TRX is the name brand and you can google a plethora of exercises under that name... but "suspension straps" is a common generic term. Be sure to look up proper height positions and "Fully lengthened vs partial (or halfway) and Fully shortened positions."
The basic idea of these strap systems are credited to US military (specifically Navy SEALS) looking to a very versatile and mobile workout system... though no doubt someone somewhere will dispute that. lol.
Anyway, it can seem complex at first, but it's a system worth learning for most people!
I often do an Aussie pull-up on a Smith Machine with an overhand grip. Doing a pull-up when you weigh 255-260 is a big ask, Aussie version is better 😂
Thanks for the vid. Hopefully this eventually helps me to do pullups!
One question, the last bit of my pull when the rings get close to my chest, I feel the effort in my shoulders (deltoids). Is this typical?
What sort of positioning with the rings will better isolate my lats?
Tq👍🏼
Do you recommend that we'd progress these even further with an archer-style row to get these to a single arm movement?
feeling biceps more in my pull ups.... my form is correct
Ha, editor took the day off OR this was on purpose to get me (and everyone else) to comment.
I think you mean to say "it doesn't get its due credit" not "it doesn't get its due diligence". Either you misspoke or you don't know what "due diligence" means.
you could just row on a machine especially if your at the gym. it's easier to get the form right and you can progressively add weight . I suppose you could get a backpack and some weights and add to this but why?

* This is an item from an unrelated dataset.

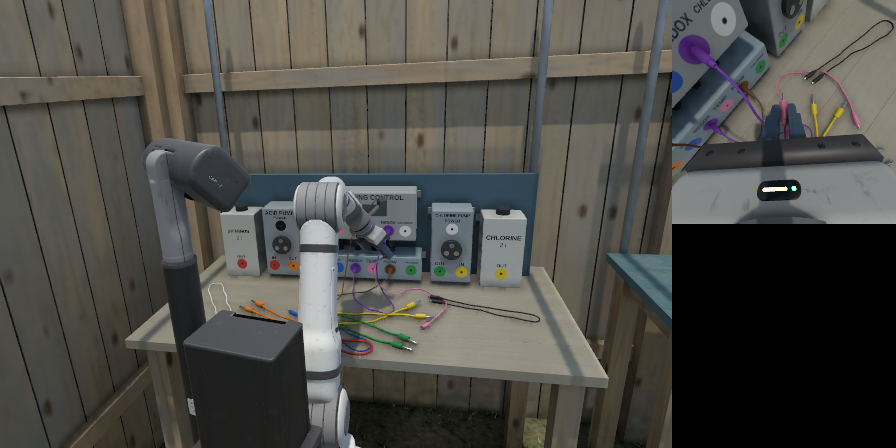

Stability benefits, more natural range of motion, shoulder health benefits, etc…. also much of these is for those who might be working out at home or use this somewhere in their programming. Can be used for de-load cycles, or many are just interested in calisthenics only type exercises. You can do machine rows one week or cycle of your program and then switch these in. Think outside of the box basically.
If you have to ask you’re too dumb to benefit from them.
Can I use rings for this?
Absolutely
You're doing these wrong! You should be rotating your wrist throughout the extension.
i dont want to build muscle, so i will ignore this video.
He gets a lot of shit in his comments huh? Lotta minor bitching.
Great content.
what is up with that intro?
Who cares?
me3899
Where is your muscle?
In your wife’s mouth.
I'm looking for a microphone like yours, can you send a link to buy please?
The gentleman way you speak,makes me want to drink some tea
I had to pause the video so I could get changed into formal attire
thank you this is so useful, especially how you show the progressions
great video man
i LOVE THESE!
thanks for the advices.
What is the brand of your shoes ?
Seriously? 🤦♂️
@@RustyKnorr yes !
looks like you have some random background actors now.